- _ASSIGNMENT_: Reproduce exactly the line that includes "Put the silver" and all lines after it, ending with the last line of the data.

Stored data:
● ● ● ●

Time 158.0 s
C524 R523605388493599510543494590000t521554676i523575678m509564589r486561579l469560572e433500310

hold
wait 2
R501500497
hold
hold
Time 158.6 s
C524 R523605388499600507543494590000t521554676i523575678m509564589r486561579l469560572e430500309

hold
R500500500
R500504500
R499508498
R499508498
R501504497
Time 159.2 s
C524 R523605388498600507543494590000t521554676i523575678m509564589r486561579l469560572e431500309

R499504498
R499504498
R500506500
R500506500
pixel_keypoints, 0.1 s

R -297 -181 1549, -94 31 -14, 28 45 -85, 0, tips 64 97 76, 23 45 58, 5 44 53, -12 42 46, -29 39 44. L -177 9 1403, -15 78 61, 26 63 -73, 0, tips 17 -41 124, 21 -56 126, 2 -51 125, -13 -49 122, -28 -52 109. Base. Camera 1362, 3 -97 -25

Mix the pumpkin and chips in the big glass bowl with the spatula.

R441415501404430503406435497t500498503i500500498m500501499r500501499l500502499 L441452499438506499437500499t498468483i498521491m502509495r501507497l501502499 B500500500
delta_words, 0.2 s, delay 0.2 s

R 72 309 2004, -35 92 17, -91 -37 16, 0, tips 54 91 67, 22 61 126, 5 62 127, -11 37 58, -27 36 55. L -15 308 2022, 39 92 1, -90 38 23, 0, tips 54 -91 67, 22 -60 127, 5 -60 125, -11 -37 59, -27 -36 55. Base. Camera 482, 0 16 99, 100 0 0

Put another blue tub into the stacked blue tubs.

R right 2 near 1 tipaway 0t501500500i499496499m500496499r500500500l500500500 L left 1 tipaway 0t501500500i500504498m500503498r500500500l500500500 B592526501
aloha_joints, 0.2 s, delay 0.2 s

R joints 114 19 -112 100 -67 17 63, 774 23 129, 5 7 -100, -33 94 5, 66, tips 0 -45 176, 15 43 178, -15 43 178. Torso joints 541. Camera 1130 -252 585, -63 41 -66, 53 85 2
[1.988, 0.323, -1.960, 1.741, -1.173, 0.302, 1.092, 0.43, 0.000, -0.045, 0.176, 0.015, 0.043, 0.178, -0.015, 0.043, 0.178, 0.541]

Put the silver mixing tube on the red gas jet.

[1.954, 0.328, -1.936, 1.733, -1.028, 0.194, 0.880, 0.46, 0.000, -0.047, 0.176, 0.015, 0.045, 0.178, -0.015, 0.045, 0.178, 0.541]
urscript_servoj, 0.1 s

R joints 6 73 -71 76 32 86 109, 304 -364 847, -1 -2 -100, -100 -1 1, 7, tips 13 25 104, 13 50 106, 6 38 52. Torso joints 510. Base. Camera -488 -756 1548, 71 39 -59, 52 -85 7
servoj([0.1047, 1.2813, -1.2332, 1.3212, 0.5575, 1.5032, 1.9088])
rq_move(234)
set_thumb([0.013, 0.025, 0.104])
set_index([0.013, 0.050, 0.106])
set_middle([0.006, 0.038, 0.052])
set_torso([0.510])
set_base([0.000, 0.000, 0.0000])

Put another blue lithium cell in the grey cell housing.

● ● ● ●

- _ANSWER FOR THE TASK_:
Put the silver mixing tube on the red gas jet.

[1.954, 0.328, -1.936, 1.733, -1.028, 0.194, 0.880, 0.46, 0.000, -0.047, 0.176, 0.015, 0.045, 0.178, -0.015, 0.045, 0.178, 0.541]
urscript_servoj, 0.1 s

R joints 6 73 -71 76 32 86 109, 304 -364 847, -1 -2 -100, -100 -1 1, 7, tips 13 25 104, 13 50 106, 6 38 52. Torso joints 510. Base. Camera -488 -756 1548, 71 39 -59, 52 -85 7
servoj([0.1047, 1.2813, -1.2332, 1.3212, 0.5575, 1.5032, 1.9088])
rq_move(234)
set_thumb([0.013, 0.025, 0.104])
set_index([0.013, 0.050, 0.106])
set_middle([0.006, 0.038, 0.052])
set_torso([0.510])
set_base([0.000, 0.000, 0.0000])

Put another blue lithium cell in the grey cell housing.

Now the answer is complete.